The article tells a sad tale of intoxication due to an unexpectedly strong drink.


"A PARTY ESCAPADE: FINES OF £40
After celebrating a birthday party with Russian stout, Joseph Dennis Whorten of St. James', New Cross, London. took a car that he found in Queen-st. and crashed it into a wall outside Supt. Cotts house In Herne-rd. He was charged at the Magistrates' Court last Wednesday of driving away a motor vehicle without a licence; using an uninsured motor vehicle; and driving while under the influence of drink. The charge of theft was withdrawn on defendant pleading guilty to the remaining charges. Supt. Cott said that when Wharton got out of the car he was staggering and had cuts on the forehead. He was given first aid. He was examined by Dr. Rosenberg at the Police station and found to be under the influence of drink. Wharton admitted that this was so.
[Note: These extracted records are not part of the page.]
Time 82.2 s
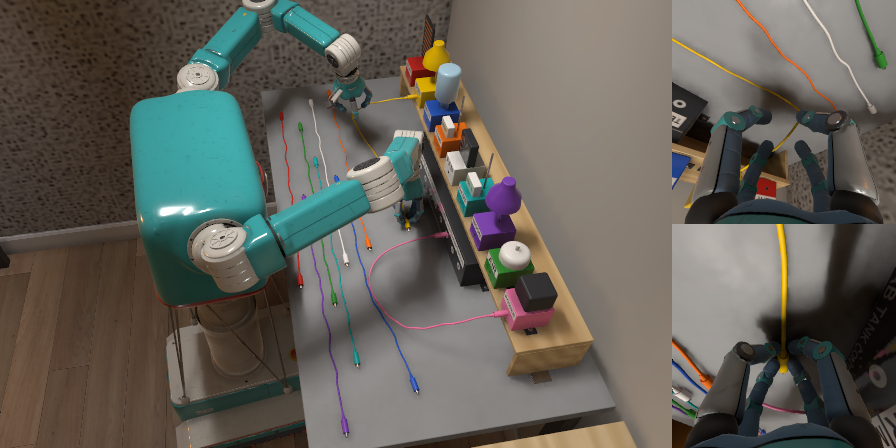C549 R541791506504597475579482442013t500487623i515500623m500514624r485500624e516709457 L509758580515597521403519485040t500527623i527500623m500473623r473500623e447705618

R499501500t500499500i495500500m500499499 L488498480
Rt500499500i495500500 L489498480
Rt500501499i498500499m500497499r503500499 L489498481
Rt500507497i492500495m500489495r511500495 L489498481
The Supt. added that Wharton was a man of good character with a good war record In the R.N.V.R. Mr. R. J. Dromgoole, for Wharton, said that since his discharge from the Royal Navy he had applied to the Merchant Navy pool and had been posted to the Dutch Admiralty. Except for an occasional light beer, Wharton had practically given op intoxicating liquor, but on this Saturday at a birthday party he had had Russian stout, a particularly potent form of beer. He bad been asked to leave and saw the car open when he left the premises. He was fined in all £40 and ordered to pay £1 1s. costs. and was disqualified from driving for twelve months."
West Sussex Gazette - Thursday 21 April 1949, page 8.I was surprised by a couple of things. The first that sprang to mind was this: was Russian Stout really that strong in 1949? During the war its gravity had been greatly reduced, as you can see in the table below. I don't have any details for 1949, but by 1950 it was back up to full strength.
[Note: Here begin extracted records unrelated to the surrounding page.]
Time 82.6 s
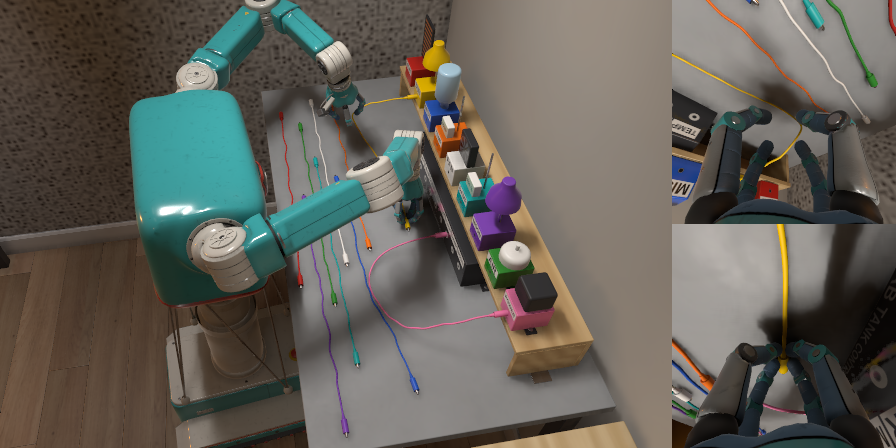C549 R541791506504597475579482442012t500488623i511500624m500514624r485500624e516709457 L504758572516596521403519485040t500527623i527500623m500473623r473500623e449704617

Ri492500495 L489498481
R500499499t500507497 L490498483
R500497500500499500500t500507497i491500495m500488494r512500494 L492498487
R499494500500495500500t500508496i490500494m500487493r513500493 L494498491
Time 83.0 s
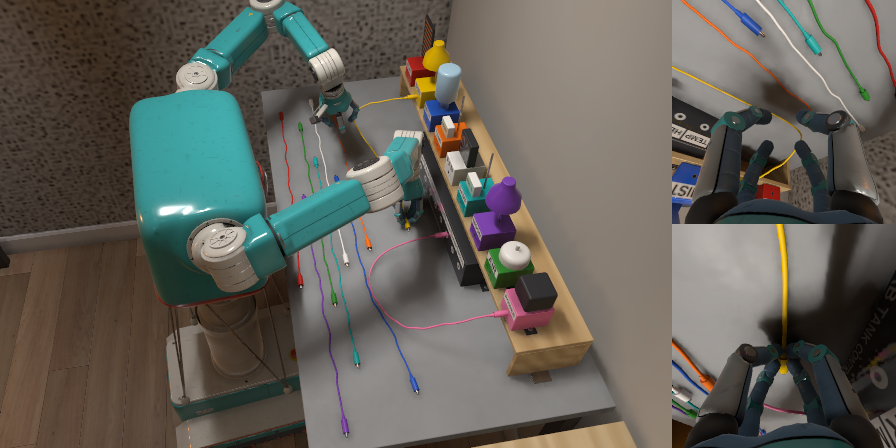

So it is possible that Mr. Whartom was drinking an exceptionally strong beer. And, at a time when almost no beer was stronger than 4% ABV, something over 10% ABV really was unusually strong.

On the other hand, Wharton had been in the Royal Navy. An organisation whose members aren't exactly renowned for temperance. And when he served sailors still received a daily ration of overproof rum.

Considering he nicked a car whilst pissed, didn't have a driving licence and crashed into a poliecman's house, I think Wharton got off pretty lightly.



Barclay Perkins Russian Stout 1941 - 1950


Year
Beer
OG
FG
ABV
App. Atten-uation


1941
IBS
1055.6
1022.0
4.45
60.45%


1946
IBS (Scot.)
1043.7
1019.0
3.27
56.52%


1947
IBS (Scot.)
1043.5
1021.0
2.98
51.72%


1950
Russian Imperial Stout
1100.1
1021.1
10.41
78.92%


Sources:


Barclay Perkins brewing records held at the London Metropolitan Archives, document numbers ACC/2305/01/624 and ACC/2305/01/627.


Whitbread Gravity book held at the London Metropolitan Archives, document number LMA/4453/D/02/002.